The proposed anti-inflammatory effect of acute aerobic exercise. Triglyceride rich lipoproteins (TRL), High-density lipoprotein cholesterol (HDL), Low-density lipoprotein cholesterol (LDL), Very-low density lipoprotein cholesterol (VLDL), Interleukin-1 (IL-1), Interleukin-6 (IL-6), Interleukin-10 (IL-10), Tumor Necrosis Factor- α (TNF- α). Acute aerobic exercise decreases circulating triglycerides through increased TRL clearance from circulation, decreased TRL appearance from the small intestine, decreased VLDL secretion from the liver, and increased lipolysis and fat oxidation. Each of these processes contributes to lower PPL, increased HDL, decreased TRL resident time in circulation, and decreased LDL oxidation. These processes combine to create a less inflammatory environment within the vasculature. Muscle contractions during aerobic exercise release the anti-inflammatory cytokines IL-6 and IL-10. These cytokines inhibit production of pro-inflammatory cytokines TNF- α and IL-1 leading to lower inflammation within the vasculature

Exercise energy expenditure, intensity and energy balance and PPL

Energy expenditure

Exercise frequency, intensity, duration, and energy expenditure are all important considerations for a complete exercise program. When specifically targeting attenuation of PPL, overall energy expenditure may be the most influential factor to consider. In a previous review by Petitt and Cureton (2003), the authors concluded that the magnitude of prior exercise induced energy expenditure appears to directly determine the magnitude of PPL attenuation [100].

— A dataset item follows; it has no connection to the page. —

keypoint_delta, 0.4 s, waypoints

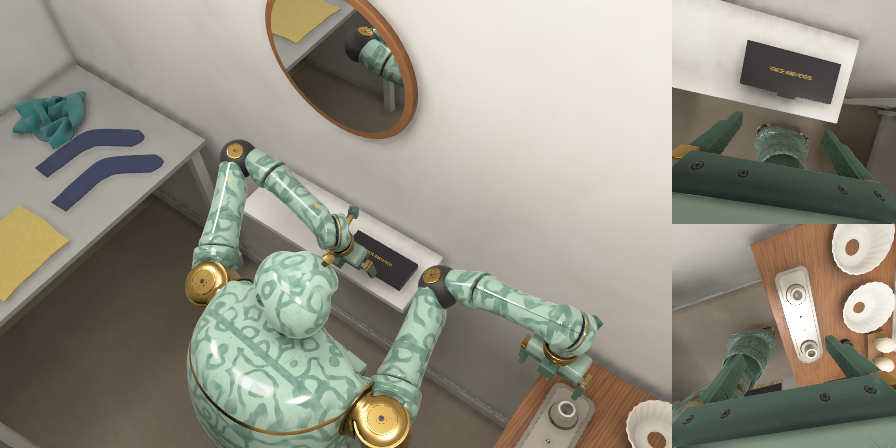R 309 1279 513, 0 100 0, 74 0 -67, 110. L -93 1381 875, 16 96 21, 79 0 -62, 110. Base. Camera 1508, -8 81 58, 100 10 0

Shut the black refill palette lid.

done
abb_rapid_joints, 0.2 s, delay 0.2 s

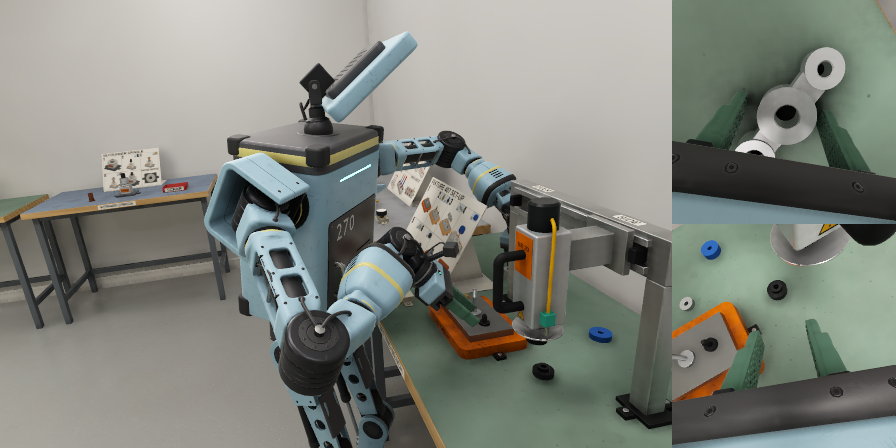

Previous research has attempted to determine a threshold for energy expenditure needed to attenuate PPL. Researchers have shown energy expenditures in excess of 1000 kcal can effectively attenuate PPL [13, 101]. However, studies using such large energy expenditures are not representative of an energy expenditure that is realistic for most individuals to achieve during regular bouts of exercise. Energy expenditures of this magnitude are most likely only achieved by highly trained individuals with aerobic capacities exceeding that of the general population. However, some evidence suggests that obese individuals and those with lower aerobic capacities may require less exercise energy expenditure to attenuate PPL. In less aerobically fit men, relatively low energy expenditures both prior to, and post-exercise have been shown to attenuate PPL. The pre-meal exercise bout used in one study resulted in an energy expenditure of less than 500kcals [102]. A separate study found a postprandial walk of only 30 min was also effective for attenuating PPL [103]. Other studies that have tested recreational exercisers have shown that these individuals may require energy expenditures in the 600-900 kcal range in order to attenuate PPL [104, 105]. Therefore, it appears that individuals who exercise less frequently may need to expend less energy during exercise to attenuate PPL. However, individuals who exercise more frequently and have higher aerobic capacities, may require a higher energy expenditure to attenuate PPL.

Intensity

Exercise intensity is highly related to exercise energy expenditure, and previous research has explored the question of what exercise intensity is required for a reduction in PPL. Low intensity exercise performed the evening before (15 h prior) a high-fat meal has been shown to be effective for attenuating PPL [106]. However, to achieve an adequate energy expenditure to attenuate PPL at a low-intensity, this bout of exercise took 120 min to complete, which is a duration that may be unattainable for most individuals on a daily basis. Further, when low-intensity exercise was performed for only 90 min, no attenuation of PPL was shown [101]. Moderate-intensity exercise, however, has been shown to attenuate PPL with a duration more representative of typical exercise habits. Zhang et al. (1998) showed that 60 min of moderate-intensity exercise (60% VO2 max) was effective for attenuating PPL when performed one hour or 12 h prior to a HFM [91]. To further support the benefits of moderate-intensity exercise, two previous studies have indicated that as little as 30 min of brisk walking at a moderate-intensity can be effective for attenuating PPL [102, 107]. Both of these studies compared continuous exercise to shorter, intermittent bouts and found both types of exercise to be equally effective. Furthermore, prior high-intensity exercise has also been found to be an effective modality for reducing PPL following a HFM [17]. This effect has been show through both cycling and treadmill running [108, 109]. Additionally, the benefits of high-intensity exercise have also been shown in youth populations, where higher exercise intensities are more likely to be achieved than in adult populations [110, 111]. A recent quantitative review by Freese et al. 2014, compared high-intensity exercise to low-to-moderate intensity aerobic exercise. One of the meta-analyses from that review revealed that high-intensity exercise induced a greater attenuation of PPL (d = 1.49) as compared to aerobic exercise at lower intensities (d = 0.58) [17]. Collectively, it appears that high-intensity exercise prior to a HFM may be advantageous as compared to lower-intensity exercise in regard to time and PPL attenuation per amount of energy expended. However, due to the strenuous nature of higher-intensity exercise, it should be recommended that individuals exercise at an intensity level that is safe for them individually, especially in high-risk populations.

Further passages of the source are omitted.